22 Haer uytgevende voor wijse, zijn sy dwaes geworden.
23 Ende hebben de heerlickheyt des onverderflicken Godts verandert in de gelijckenisse eenes beelts van een verderflick mensche, ende van gevogelte, ende van viervoetige, ende kruypende [gedierten .]
24 Daerom heeftse Godt oock over gegeven in de begeerlickheden harer herten tot onreynigheyt, om hare lichaemen onder malkanderen te onteeren.
25 [Als ] die de waerheyt Godts verandert hebben in de leugen, ende het schepsel ge-eert ende gedient hebben boven den Schepper, die te prijsen is in der eeuwighet, Amen.
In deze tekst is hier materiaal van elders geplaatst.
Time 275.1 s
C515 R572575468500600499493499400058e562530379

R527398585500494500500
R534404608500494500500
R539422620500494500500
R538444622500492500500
26 Daerom heeftse Godt over gegeven tot oneerlicke bewegingen. Want oock hare vrouwen hebben ’t natuerlick gebruyck verandert in het [gebruyck ] tegen nature.
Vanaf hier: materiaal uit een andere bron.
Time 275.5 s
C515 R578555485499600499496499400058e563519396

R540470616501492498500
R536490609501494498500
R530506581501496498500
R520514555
27 Ende insgelijcks oock de mannen nalatende het natuerlick gebruyck der vrouwe, zijn verhittet geworden in haren lust tegen malkanderen, mannen met mannen schandelickheyt bedrijvende, ende de vergeldinge van hare dwalinge, die [daer toe ] behoorde, in haer selven ontfangende.
28 Ende gelijck ’t haer niet goet gedacht en heeft Godt in erkentenisse te houden, soo heeftse Godt over gegeven in eenen verkeerden sin, om te doen dingen die niet en betamen.
29 Vervult zijnde met alle ongerechtigheyt, hoererije, boosheyt, gierigheyt, quaetheyt: vol van nydigheyt, moort, twist, bedrogh, quaet-aerdigheyt:
30 Oorblasers, achterklappers, haters Godts, smaders, hooveerdige, laetdunckige, vinders van quade dingen, den ouderen ongehoorsaem,
31 Onverstandige, verbontbrekers, sonder natuerlicke liefde, onversoenlicke, onbarmhertige.
32 Dewelcke daer sy het recht Godts weten ([namelick ,] dat de gene die sulcke dingen doen, des doots weerdigh zijn) niet alleen deselve en doen, maer oock mede een welgevallen hebben in de gene diese doen.